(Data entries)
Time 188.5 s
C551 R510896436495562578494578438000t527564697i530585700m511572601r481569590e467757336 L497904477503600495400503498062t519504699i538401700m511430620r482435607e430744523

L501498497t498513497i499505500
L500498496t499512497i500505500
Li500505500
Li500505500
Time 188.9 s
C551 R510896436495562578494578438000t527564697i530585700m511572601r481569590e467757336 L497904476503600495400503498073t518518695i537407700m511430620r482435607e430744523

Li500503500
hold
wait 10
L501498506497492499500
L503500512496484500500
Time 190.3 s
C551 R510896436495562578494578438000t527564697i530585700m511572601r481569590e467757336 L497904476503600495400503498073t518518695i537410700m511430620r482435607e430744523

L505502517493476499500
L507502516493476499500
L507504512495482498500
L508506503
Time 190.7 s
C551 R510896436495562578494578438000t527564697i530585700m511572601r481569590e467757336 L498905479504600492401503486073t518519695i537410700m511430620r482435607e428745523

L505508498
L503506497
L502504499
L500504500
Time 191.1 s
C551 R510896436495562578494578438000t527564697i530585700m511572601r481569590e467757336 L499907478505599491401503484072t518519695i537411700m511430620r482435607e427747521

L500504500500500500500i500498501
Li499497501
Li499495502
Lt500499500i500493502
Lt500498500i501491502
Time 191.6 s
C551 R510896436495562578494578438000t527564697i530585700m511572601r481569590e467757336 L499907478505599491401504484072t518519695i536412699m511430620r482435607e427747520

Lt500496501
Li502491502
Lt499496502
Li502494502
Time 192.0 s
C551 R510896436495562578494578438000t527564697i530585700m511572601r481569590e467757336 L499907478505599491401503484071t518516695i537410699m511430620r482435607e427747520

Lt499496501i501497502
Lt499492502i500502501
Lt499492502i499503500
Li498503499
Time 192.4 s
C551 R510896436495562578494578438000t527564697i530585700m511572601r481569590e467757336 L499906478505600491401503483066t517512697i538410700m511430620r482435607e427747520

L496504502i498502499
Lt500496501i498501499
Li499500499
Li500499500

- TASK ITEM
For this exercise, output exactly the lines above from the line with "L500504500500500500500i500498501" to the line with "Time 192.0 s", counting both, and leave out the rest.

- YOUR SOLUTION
L500504500500500500500i500498501
Li499497501
Li499495502
Lt500499500i500493502
Lt500498500i501491502
Time 191.6 s
C551 R510896436495562578494578438000t527564697i530585700m511572601r481569590e467757336 L499907478505599491401504484072t518519695i536412699m511430620r482435607e427747520

Lt500496501
Li502491502
Lt499496502
Li502494502
Time 192.0 s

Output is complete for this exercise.